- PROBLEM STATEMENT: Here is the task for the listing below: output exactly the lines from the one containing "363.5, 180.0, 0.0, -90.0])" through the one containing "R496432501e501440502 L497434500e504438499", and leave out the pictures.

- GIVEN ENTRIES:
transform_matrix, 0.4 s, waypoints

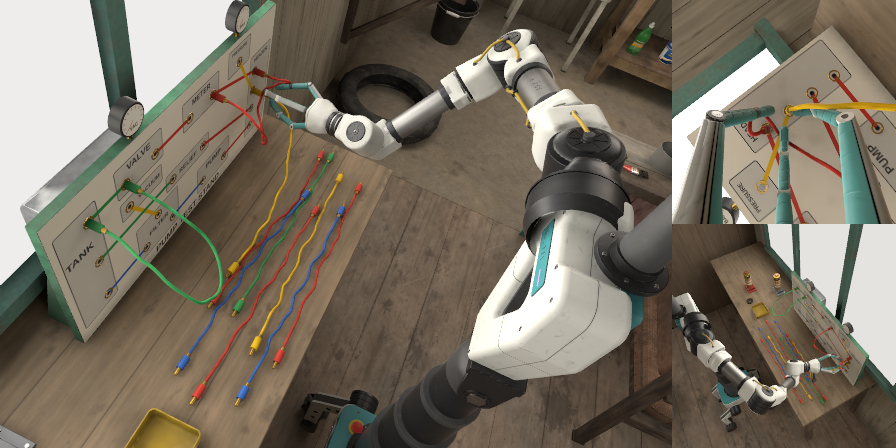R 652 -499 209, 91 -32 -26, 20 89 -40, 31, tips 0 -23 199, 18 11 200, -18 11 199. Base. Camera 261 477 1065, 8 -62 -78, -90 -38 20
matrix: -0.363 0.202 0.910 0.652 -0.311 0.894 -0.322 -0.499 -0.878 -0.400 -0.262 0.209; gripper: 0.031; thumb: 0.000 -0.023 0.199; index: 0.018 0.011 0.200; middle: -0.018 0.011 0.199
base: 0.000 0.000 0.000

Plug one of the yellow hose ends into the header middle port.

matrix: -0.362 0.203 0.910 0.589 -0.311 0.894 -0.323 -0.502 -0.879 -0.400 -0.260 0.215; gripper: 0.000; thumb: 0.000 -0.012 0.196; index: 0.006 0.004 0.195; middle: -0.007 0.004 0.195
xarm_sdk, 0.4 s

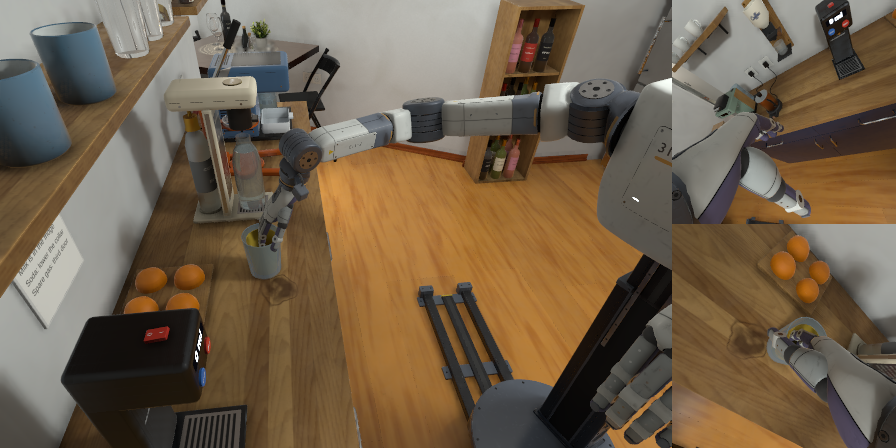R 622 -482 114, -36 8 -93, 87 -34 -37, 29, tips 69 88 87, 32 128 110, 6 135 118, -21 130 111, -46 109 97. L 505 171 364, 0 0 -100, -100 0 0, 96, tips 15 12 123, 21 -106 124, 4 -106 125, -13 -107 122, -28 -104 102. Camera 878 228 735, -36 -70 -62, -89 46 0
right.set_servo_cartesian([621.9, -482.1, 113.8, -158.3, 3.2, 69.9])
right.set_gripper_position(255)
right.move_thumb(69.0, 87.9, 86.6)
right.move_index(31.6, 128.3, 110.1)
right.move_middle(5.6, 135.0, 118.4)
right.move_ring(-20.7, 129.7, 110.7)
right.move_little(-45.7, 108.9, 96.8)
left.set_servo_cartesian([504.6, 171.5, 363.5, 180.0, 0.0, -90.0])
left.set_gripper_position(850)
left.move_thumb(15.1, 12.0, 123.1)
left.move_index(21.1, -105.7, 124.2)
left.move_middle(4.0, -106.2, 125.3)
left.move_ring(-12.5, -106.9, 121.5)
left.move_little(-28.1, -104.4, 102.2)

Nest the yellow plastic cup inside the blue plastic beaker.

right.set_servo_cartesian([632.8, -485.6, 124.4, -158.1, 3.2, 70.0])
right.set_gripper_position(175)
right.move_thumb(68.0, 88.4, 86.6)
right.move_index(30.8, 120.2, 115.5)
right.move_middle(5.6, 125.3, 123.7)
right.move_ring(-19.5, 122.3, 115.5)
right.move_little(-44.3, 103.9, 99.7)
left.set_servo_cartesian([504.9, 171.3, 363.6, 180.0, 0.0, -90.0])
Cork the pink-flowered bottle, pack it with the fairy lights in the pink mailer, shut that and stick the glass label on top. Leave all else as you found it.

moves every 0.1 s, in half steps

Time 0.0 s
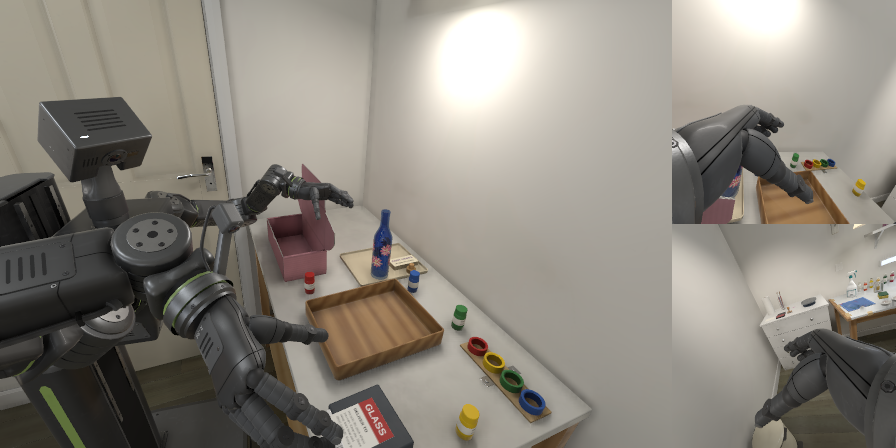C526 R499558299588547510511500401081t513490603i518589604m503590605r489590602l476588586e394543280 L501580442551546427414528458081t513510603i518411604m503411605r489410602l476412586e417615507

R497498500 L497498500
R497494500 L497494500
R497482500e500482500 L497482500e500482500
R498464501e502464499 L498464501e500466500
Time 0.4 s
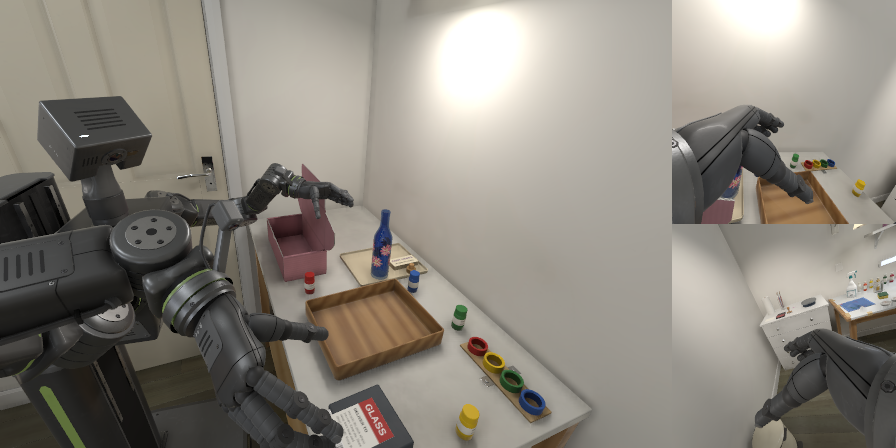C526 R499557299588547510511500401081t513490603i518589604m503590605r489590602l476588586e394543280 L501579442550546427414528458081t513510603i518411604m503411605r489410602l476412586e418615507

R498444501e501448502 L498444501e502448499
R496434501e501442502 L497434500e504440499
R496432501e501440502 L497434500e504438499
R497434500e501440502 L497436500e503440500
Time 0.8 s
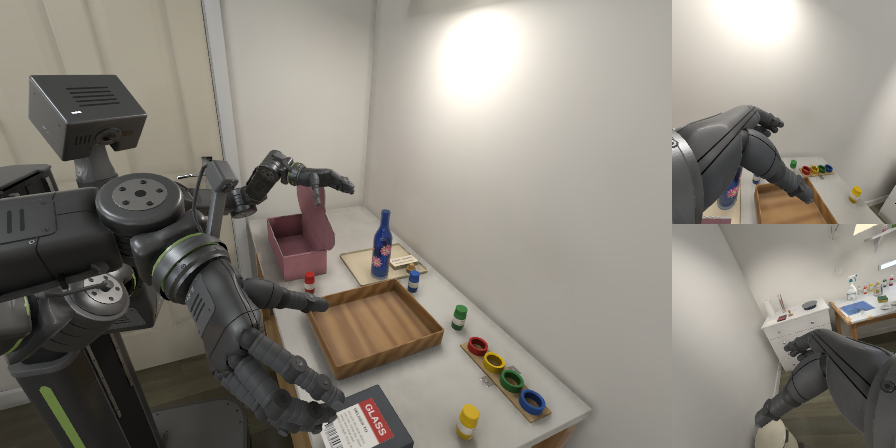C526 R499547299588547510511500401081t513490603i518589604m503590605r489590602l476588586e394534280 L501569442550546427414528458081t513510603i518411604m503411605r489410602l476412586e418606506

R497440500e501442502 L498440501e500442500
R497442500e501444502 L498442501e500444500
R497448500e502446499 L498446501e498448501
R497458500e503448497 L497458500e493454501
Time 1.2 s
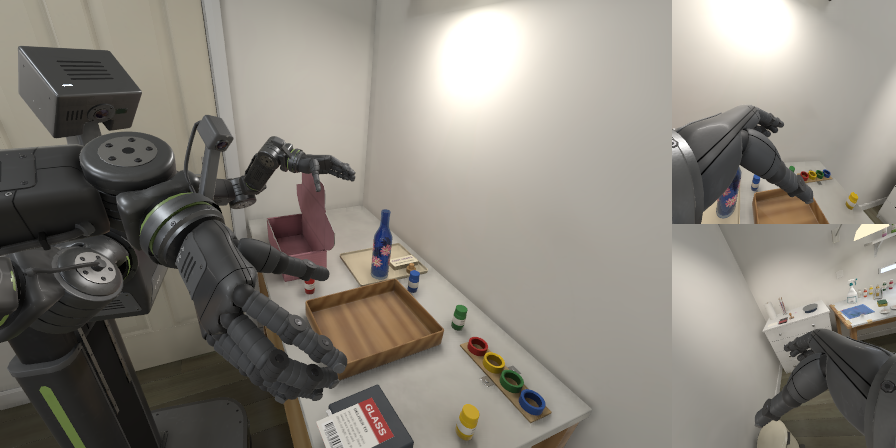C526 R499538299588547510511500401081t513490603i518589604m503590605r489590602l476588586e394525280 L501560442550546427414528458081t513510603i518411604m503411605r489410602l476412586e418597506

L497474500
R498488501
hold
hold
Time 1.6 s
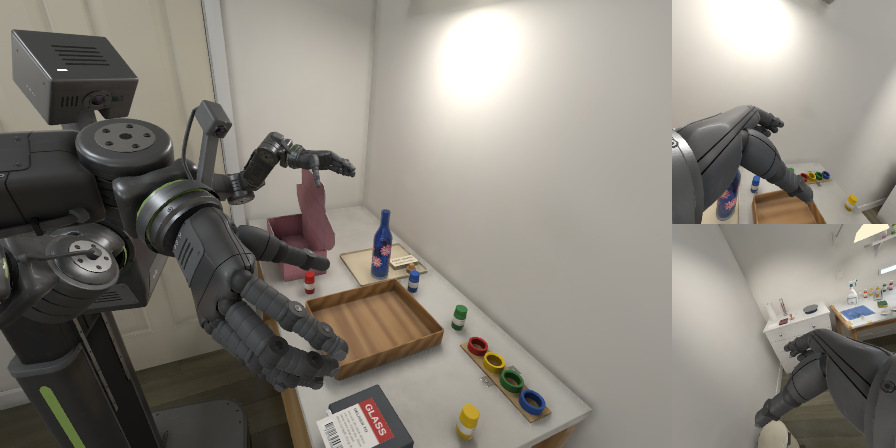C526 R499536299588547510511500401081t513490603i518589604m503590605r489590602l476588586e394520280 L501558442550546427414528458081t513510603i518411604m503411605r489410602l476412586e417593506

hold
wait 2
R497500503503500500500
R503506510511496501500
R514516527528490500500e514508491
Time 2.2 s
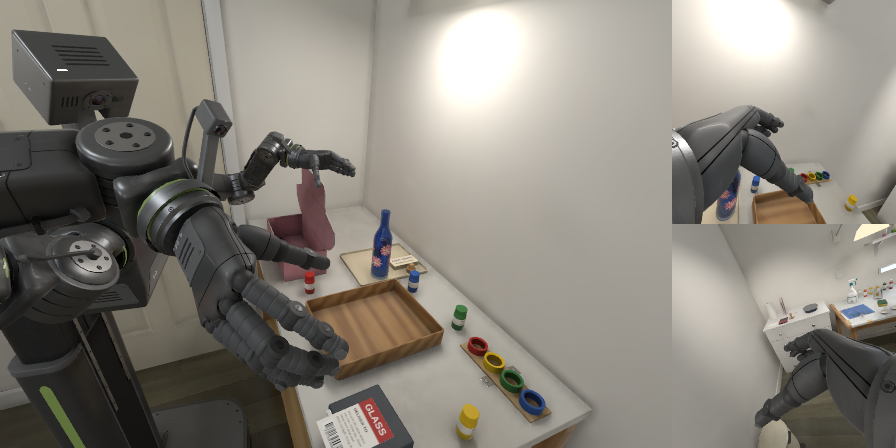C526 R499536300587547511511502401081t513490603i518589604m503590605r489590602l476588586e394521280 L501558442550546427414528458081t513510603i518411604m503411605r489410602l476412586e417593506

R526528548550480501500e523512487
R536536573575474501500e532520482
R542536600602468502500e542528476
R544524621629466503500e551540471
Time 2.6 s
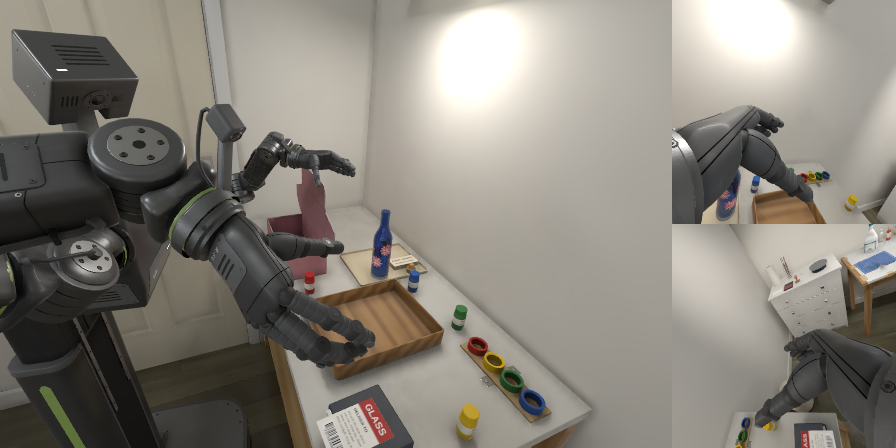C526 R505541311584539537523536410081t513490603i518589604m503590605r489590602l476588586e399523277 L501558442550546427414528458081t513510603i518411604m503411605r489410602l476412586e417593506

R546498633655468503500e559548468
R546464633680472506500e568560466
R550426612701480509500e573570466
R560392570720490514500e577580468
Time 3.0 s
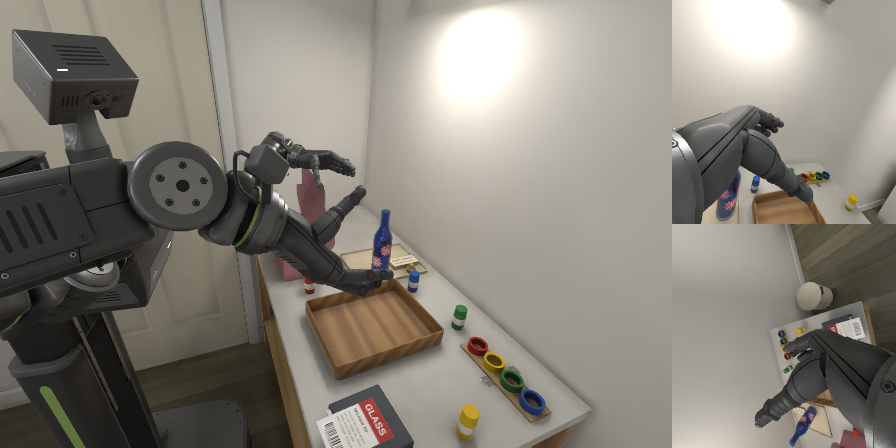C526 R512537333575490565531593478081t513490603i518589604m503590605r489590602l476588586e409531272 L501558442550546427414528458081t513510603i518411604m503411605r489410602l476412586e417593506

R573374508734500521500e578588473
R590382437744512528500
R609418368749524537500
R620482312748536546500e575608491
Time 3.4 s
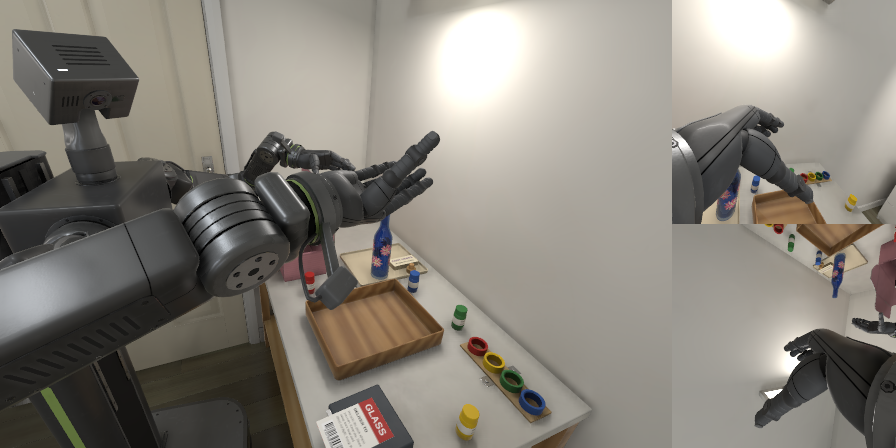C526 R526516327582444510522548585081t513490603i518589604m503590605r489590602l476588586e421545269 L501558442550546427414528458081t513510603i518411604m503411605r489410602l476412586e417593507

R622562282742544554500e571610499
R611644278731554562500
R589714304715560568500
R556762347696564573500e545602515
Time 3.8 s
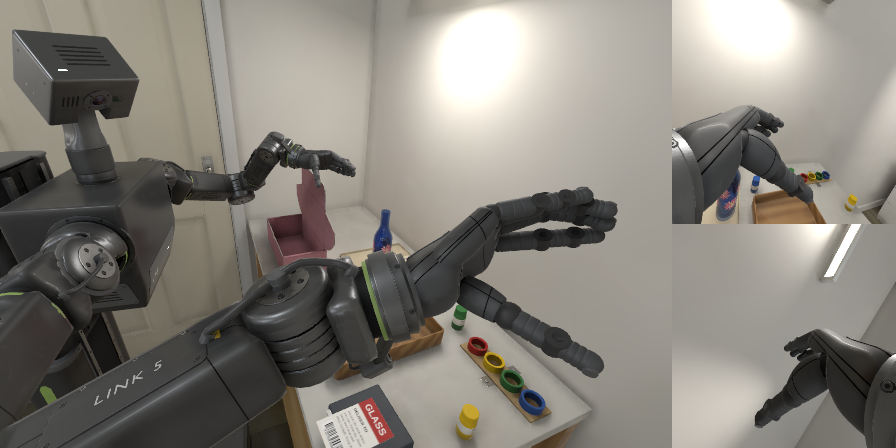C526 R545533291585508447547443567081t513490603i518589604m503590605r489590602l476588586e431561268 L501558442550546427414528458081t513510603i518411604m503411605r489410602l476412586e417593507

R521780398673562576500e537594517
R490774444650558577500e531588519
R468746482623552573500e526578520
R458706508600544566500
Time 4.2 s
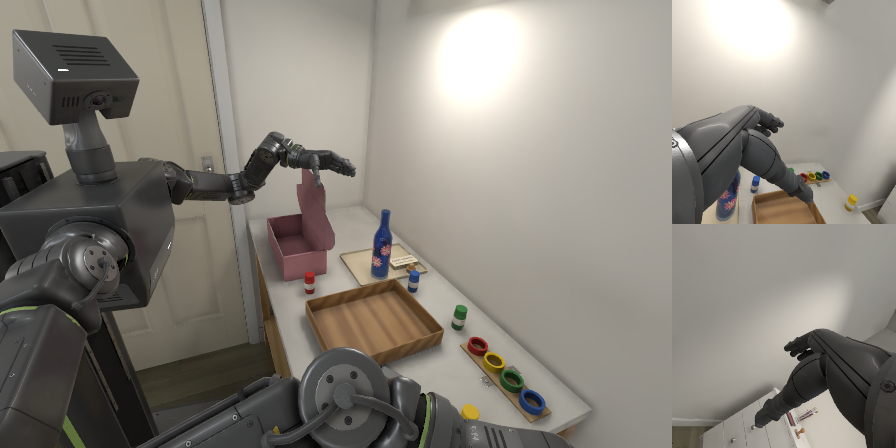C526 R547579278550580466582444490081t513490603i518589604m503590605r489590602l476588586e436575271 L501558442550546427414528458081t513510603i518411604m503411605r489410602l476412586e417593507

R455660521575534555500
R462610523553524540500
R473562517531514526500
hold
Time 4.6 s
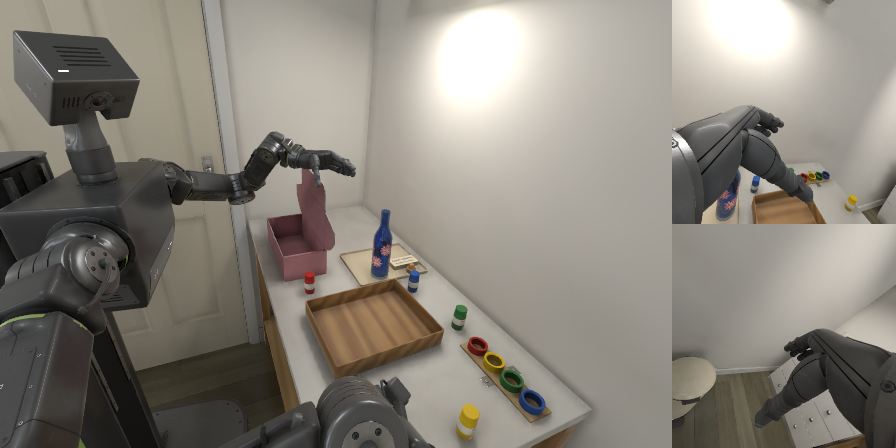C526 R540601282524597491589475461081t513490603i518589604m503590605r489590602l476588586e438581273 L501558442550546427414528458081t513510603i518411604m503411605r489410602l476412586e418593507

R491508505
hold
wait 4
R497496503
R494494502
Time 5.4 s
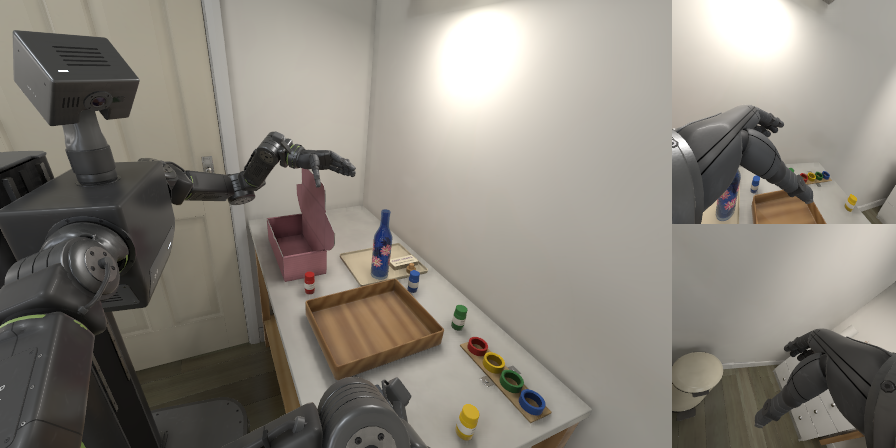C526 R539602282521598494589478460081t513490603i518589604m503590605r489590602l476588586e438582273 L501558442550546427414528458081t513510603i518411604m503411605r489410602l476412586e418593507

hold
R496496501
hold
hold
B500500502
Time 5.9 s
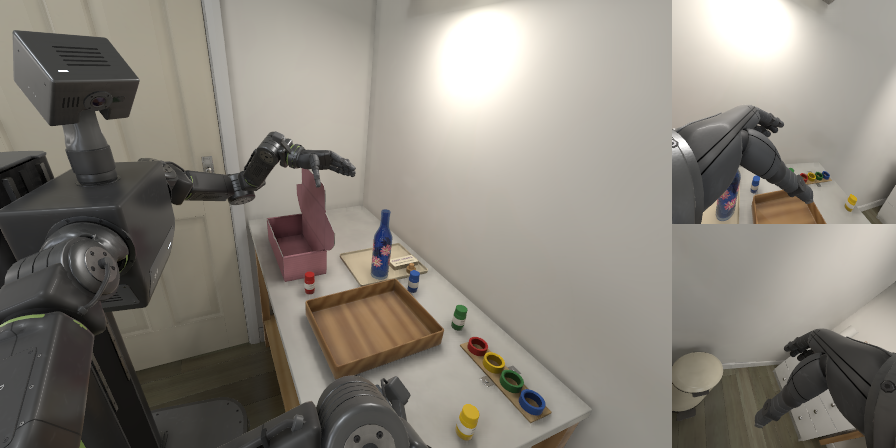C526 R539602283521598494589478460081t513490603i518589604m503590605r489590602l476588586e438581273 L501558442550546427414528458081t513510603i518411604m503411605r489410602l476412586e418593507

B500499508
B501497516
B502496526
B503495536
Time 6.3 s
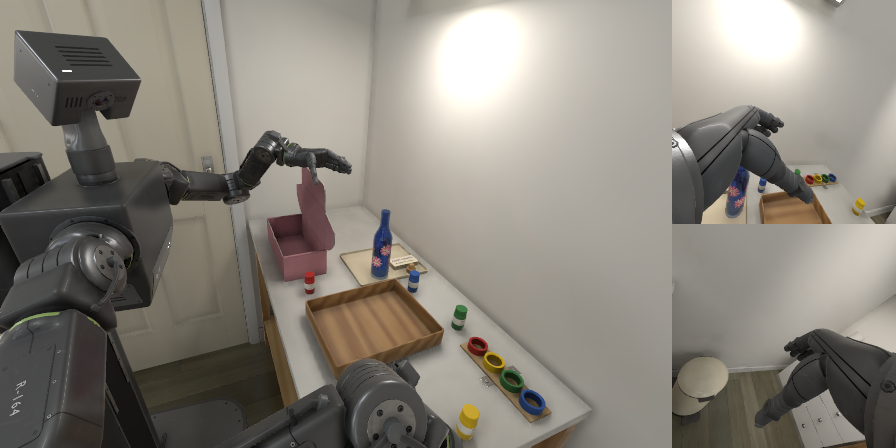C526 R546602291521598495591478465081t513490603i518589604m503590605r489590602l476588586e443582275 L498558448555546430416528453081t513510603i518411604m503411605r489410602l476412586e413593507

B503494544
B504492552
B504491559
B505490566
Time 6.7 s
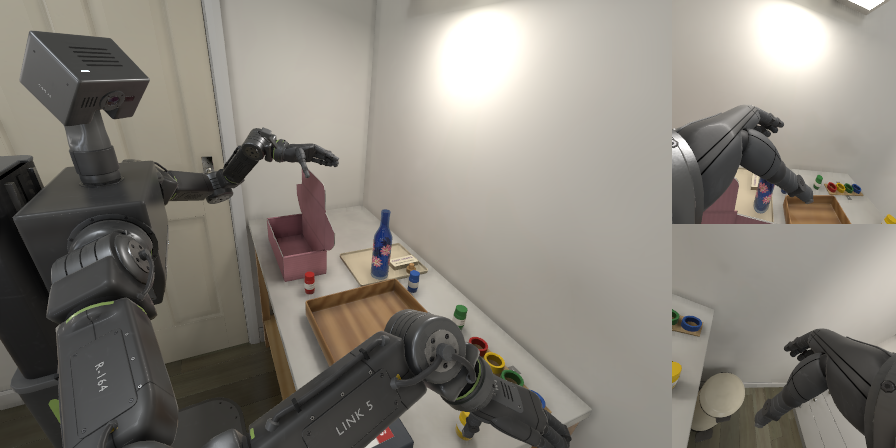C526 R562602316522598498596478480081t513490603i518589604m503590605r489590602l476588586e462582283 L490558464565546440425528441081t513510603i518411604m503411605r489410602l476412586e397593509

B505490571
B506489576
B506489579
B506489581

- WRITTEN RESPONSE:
left.set_servo_cartesian([504.6, 171.5, 363.5, 180.0, 0.0, -90.0])
left.set_gripper_position(850)
left.move_thumb(15.1, 12.0, 123.1)
left.move_index(21.1, -105.7, 124.2)
left.move_middle(4.0, -106.2, 125.3)
left.move_ring(-12.5, -106.9, 121.5)
left.move_little(-28.1, -104.4, 102.2)

Nest the yellow plastic cup inside the blue plastic beaker.

right.set_servo_cartesian([632.8, -485.6, 124.4, -158.1, 3.2, 70.0])
right.set_gripper_position(175)
right.move_thumb(68.0, 88.4, 86.6)
right.move_index(30.8, 120.2, 115.5)
right.move_middle(5.6, 125.3, 123.7)
right.move_ring(-19.5, 122.3, 115.5)
right.move_little(-44.3, 103.9, 99.7)
left.set_servo_cartesian([504.9, 171.3, 363.6, 180.0, 0.0, -90.0])
Cork the pink-flowered bottle, pack it with the fairy lights in the pink mailer, shut that and stick the glass label on top. Leave all else as you found it.

moves every 0.1 s, in half steps

Time 0.0 s
C526 R499558299588547510511500401081t513490603i518589604m503590605r489590602l476588586e394543280 L501580442551546427414528458081t513510603i518411604m503411605r489410602l476412586e417615507

R497498500 L497498500
R497494500 L497494500
R497482500e500482500 L497482500e500482500
R498464501e502464499 L498464501e500466500
Time 0.4 s
C526 R499557299588547510511500401081t513490603i518589604m503590605r489590602l476588586e394543280 L501579442550546427414528458081t513510603i518411604m503411605r489410602l476412586e418615507

R498444501e501448502 L498444501e502448499
R496434501e501442502 L497434500e504440499
R496432501e501440502 L497434500e504438499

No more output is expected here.